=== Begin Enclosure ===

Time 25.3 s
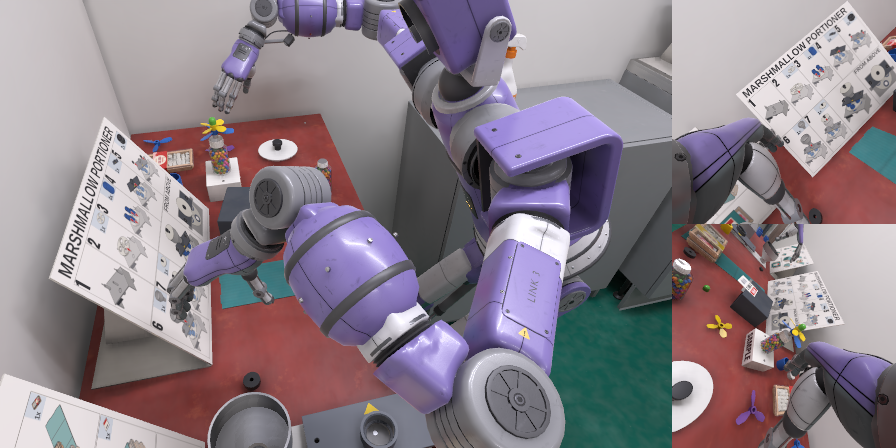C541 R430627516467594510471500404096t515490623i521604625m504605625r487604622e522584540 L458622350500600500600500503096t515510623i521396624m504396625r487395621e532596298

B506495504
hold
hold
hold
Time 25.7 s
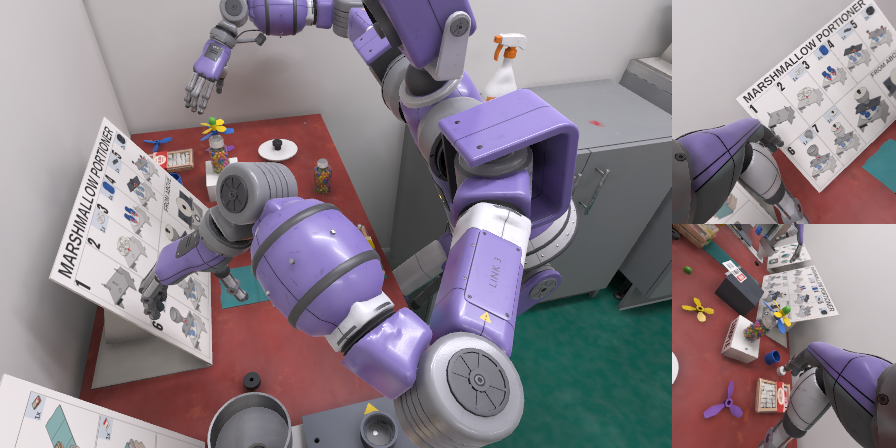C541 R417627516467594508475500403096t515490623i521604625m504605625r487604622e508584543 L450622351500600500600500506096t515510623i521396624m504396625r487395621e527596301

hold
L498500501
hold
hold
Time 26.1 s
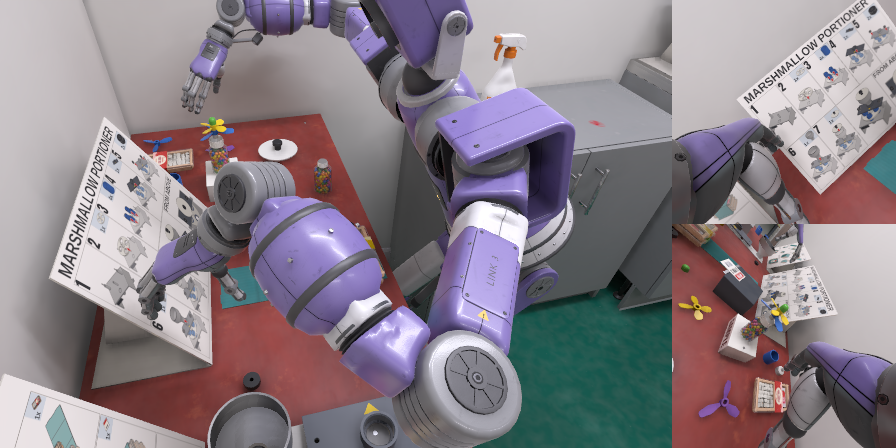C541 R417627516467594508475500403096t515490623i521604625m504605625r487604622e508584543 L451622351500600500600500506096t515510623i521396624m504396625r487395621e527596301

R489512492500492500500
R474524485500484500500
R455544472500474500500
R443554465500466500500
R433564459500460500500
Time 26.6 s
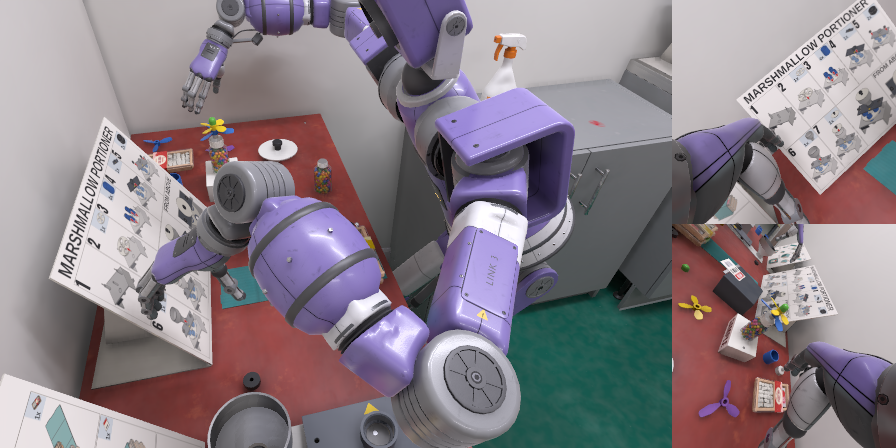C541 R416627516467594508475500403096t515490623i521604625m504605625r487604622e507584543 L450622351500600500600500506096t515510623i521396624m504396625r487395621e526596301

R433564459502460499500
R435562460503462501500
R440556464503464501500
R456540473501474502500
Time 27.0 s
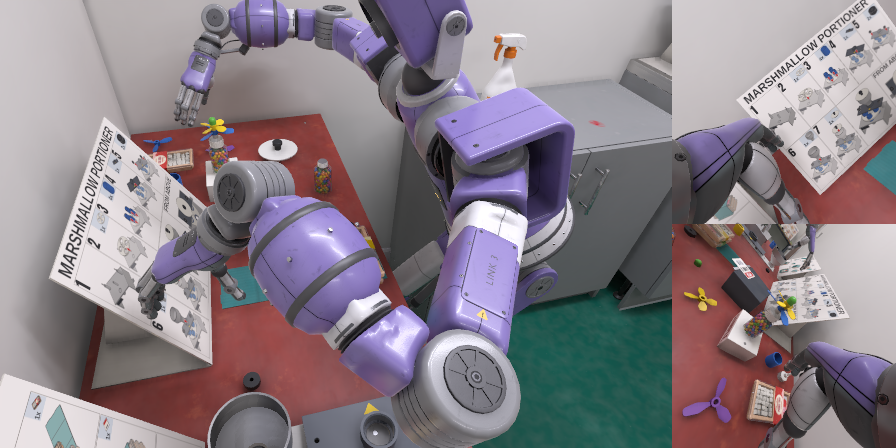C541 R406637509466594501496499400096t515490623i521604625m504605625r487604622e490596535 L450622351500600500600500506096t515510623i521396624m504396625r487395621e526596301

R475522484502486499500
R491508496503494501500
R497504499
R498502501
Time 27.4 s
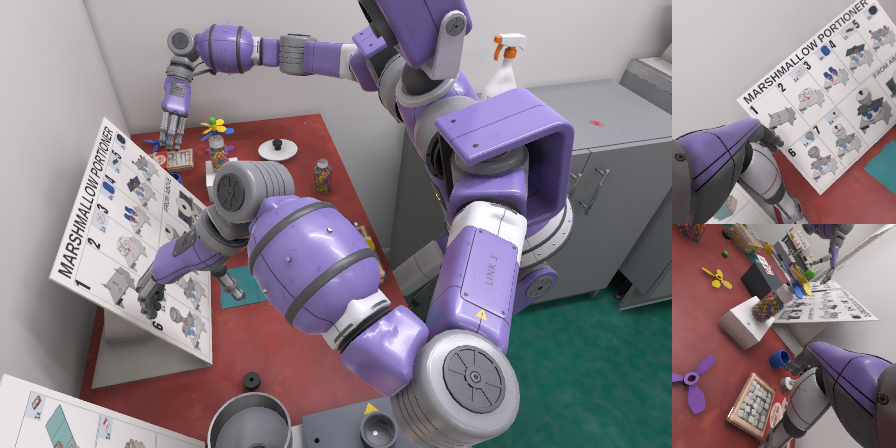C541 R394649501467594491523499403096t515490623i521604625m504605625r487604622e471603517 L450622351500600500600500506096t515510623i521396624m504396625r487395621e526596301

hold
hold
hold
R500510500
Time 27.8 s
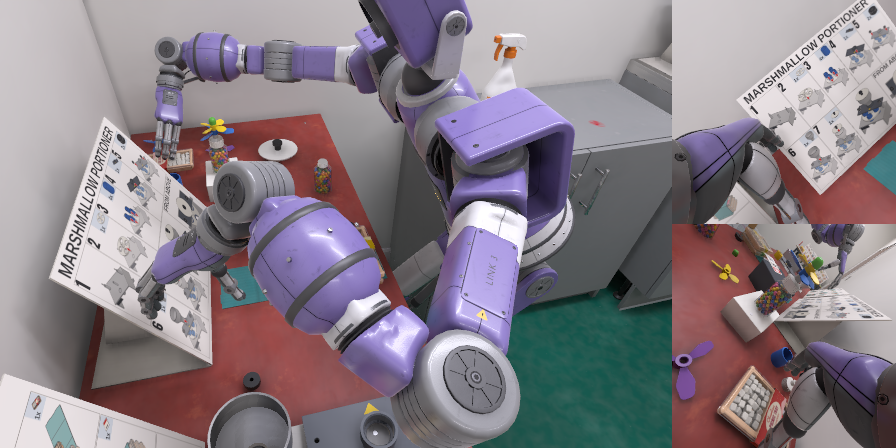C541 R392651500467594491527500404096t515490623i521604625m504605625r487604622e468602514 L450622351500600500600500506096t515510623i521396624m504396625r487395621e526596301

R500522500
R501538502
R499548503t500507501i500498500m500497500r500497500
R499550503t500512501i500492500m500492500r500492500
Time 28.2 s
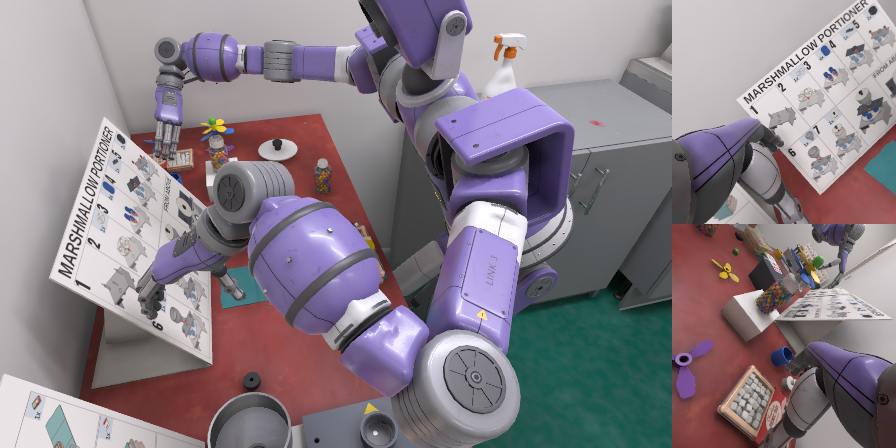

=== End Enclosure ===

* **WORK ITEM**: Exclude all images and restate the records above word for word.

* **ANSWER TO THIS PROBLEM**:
Time 25.3 s
C541 R430627516467594510471500404096t515490623i521604625m504605625r487604622e522584540 L458622350500600500600500503096t515510623i521396624m504396625r487395621e532596298

B506495504
hold
hold
hold
Time 25.7 s
C541 R417627516467594508475500403096t515490623i521604625m504605625r487604622e508584543 L450622351500600500600500506096t515510623i521396624m504396625r487395621e527596301

hold
L498500501
hold
hold
Time 26.1 s
C541 R417627516467594508475500403096t515490623i521604625m504605625r487604622e508584543 L451622351500600500600500506096t515510623i521396624m504396625r487395621e527596301

R489512492500492500500
R474524485500484500500
R455544472500474500500
R443554465500466500500
R433564459500460500500
Time 26.6 s
C541 R416627516467594508475500403096t515490623i521604625m504605625r487604622e507584543 L450622351500600500600500506096t515510623i521396624m504396625r487395621e526596301

R433564459502460499500
R435562460503462501500
R440556464503464501500
R456540473501474502500
Time 27.0 s
C541 R406637509466594501496499400096t515490623i521604625m504605625r487604622e490596535 L450622351500600500600500506096t515510623i521396624m504396625r487395621e526596301

R475522484502486499500
R491508496503494501500
R497504499
R498502501
Time 27.4 s
C541 R394649501467594491523499403096t515490623i521604625m504605625r487604622e471603517 L450622351500600500600500506096t515510623i521396624m504396625r487395621e526596301

hold
hold
hold
R500510500
Time 27.8 s
C541 R392651500467594491527500404096t515490623i521604625m504605625r487604622e468602514 L450622351500600500600500506096t515510623i521396624m504396625r487395621e526596301

R500522500
R501538502
R499548503t500507501i500498500m500497500r500497500
R499550503t500512501i500492500m500492500r500492500
Time 28.2 s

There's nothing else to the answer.